As bases de colonização diferenciadas dos demais países colonizados por europeus, a imensidão do território americano conquistado e ampliado ao longo do século XIX, as estruturas comerciais e produtivas inspiradas no modelo inglês, a agressividade e interesse dos governos norte-americanos em expandir as fronteiras e a economia são alguns dos fatores que motivaram a consolidação desse “american dream”.
Há, também, um outro sonho americano, anterior ao mencionado, e fugaz em suas perspectivas para o próprio continente. “Fazer a América” foi a expressão que caracterizava as expectativas e ilusões de muitos europeus que cruzaram o Atlântico em direção a América em busca das riquezas e terras desse novo eldorado.
Seja por influência dos sonhos norte-americanos em sua expansão capitalista ou das ilusões européias quanto às novas terras que estava a conquistar, os brasileiros também criaram a sua versão desse almejado desejo de independência financeira e enriquecimento. A busca do nosso povo “macunaíma” pelo sucesso profissional e sua conseqüente criação de fontes de riquezas perenes é tão antiga quanto o próprio país.

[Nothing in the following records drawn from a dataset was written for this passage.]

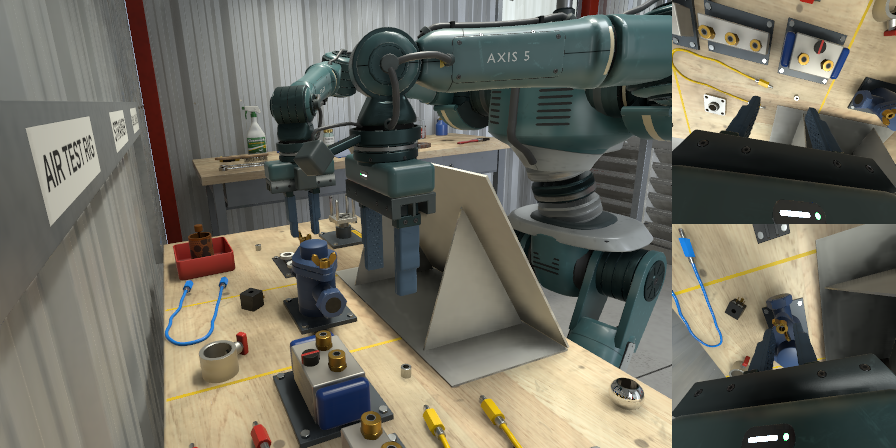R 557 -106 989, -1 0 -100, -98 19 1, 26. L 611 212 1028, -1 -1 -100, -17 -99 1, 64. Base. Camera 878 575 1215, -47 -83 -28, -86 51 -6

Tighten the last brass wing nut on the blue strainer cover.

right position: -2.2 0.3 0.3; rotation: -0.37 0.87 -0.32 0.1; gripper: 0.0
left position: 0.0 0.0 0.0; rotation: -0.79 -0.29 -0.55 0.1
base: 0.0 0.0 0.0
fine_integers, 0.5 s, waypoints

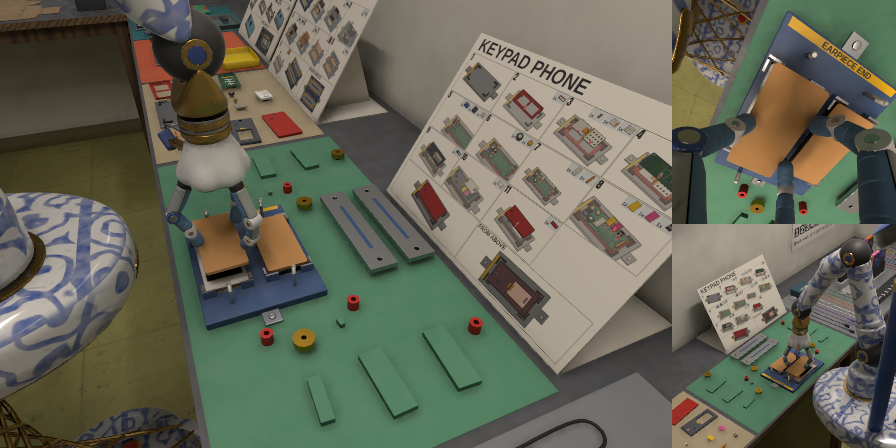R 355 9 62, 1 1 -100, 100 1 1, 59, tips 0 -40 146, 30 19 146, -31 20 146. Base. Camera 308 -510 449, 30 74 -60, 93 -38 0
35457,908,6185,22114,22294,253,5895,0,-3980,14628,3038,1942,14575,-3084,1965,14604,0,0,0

Existe, porém, uma diferença entre os acontecimentos do período colonial ou da época imperial com o que vivemos no período pós-proclamação da República. Se naqueles tempos de outrora prevaleciam títulos, posses de terras e escravos, parentescos ou proximidade com os nobres da corte, o advento e a consolidação do sistema republicano representaram a instauração de uma ordem capitalista plena em terras tupiniquins.

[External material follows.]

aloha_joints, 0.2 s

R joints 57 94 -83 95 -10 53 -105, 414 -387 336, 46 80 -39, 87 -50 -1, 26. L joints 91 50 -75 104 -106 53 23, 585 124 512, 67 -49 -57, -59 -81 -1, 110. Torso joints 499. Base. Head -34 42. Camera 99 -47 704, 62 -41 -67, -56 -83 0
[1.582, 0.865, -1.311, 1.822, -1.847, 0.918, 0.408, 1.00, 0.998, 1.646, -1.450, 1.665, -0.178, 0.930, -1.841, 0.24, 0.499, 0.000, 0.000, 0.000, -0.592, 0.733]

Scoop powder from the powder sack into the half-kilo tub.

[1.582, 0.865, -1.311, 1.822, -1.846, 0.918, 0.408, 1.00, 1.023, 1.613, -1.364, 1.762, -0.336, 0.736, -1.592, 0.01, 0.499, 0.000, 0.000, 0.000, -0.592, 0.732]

É claro que as relações de proximidade e/ou de sangue ainda influenciam (positiva ou negativamente), dentro do contexto republicano, na maior ou menor proximidade do povo brasileiro com a riqueza; no entanto, ganhar dinheiro se tornou possível a partir de iniciativas pessoais que aliassem talento, esperteza, boas idéias e/ou tino para os negócios. Num país em que um vendedor de canetas se tornou o dono do “baú” que contêm tantas e tão prósperas empresas, materializou-se o tal sonho brasileiro ao qual me refiro no título desse artigo.

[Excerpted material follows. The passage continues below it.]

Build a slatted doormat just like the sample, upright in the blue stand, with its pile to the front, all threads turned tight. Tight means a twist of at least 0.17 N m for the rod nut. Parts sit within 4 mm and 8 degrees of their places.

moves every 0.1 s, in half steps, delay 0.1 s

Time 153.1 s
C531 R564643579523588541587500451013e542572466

O filme Dois Filhos de Francisco, do diretor Breno Silveira, grande sucesso de público e, surpreendentemente, também de crítica, nos coloca em contato com uma dessas fascinantes histórias de superação, dor, amarguras, erros, descaminhos e, é claro, de sucesso indiscutível. Pode-se gostar ou não da música de Zezé di Camargo e Luciano, mas não se pode negar que eles realmente chegaram lá e que, além disso, tudo o que conseguiram foi merecido.
Assim como, deve ficar claro que temos que superar as eventuais restrições ao gênero sertanejo romântico ao assistirmos o filme para que possamos entrar em contato com um outro Brasil, idílico (que parece não existir mais), interiorano e rural, dos migrantes que saem da roça e vão para a cidade em busca da realização e da felicidade. Assistir a Dois Filhos de Francisco foi, sem dúvida alguma, uma grande surpresa e satisfação para mim. Não percam!
O Filme
Francisco (Ângelo Antônio, em grande interpretação) é um agricultor simples do interior de Goiás que vê a família aumentar rapidamente com o passar dos anos. Vive de forma simples ao lado da esposa Helena (Dira Paes, muito à vontade no papel) e até mesmo idílica em uma pequena propriedade que lhe foi arrendada pelo sogro (Lima Duarte).
Sua maior paixão é a música. Por isso mesmo não se arrepende em nenhum momento de sacrificar os parcos recursos auferidos a partir da venda dos alimentos que produz na fazenda para comprar um rádio. Francisco também vê na música a possibilidade de dar a seus filhos uma vida muito mais promissora do que a que vivem, modestamente naquelas terrinhas.
Quando seus filhos começam a crescer ele imediatamente transforma o seu sonho no dos meninos mais velhos, Mirosmar (Dablio Moreira) e Emival (Marco Henrique). Dá um acordeom ao mais velho e um violão para o mais novo e os coloca em contato com a música em eventos locais, com artistas populares, ou através do rádio.
Motivados pela ação do pai, os meninos acabam aprendendo a tocar os instrumentos e começam a cantar. Tentam, então, alçar vôo numa carreira com investidas em rádios e festas regionais. Seu talento é reconhecido por um esperto empresário do ramo musical (José Dumont) que os leva para turnê em cidades maiores do estado de Goiás.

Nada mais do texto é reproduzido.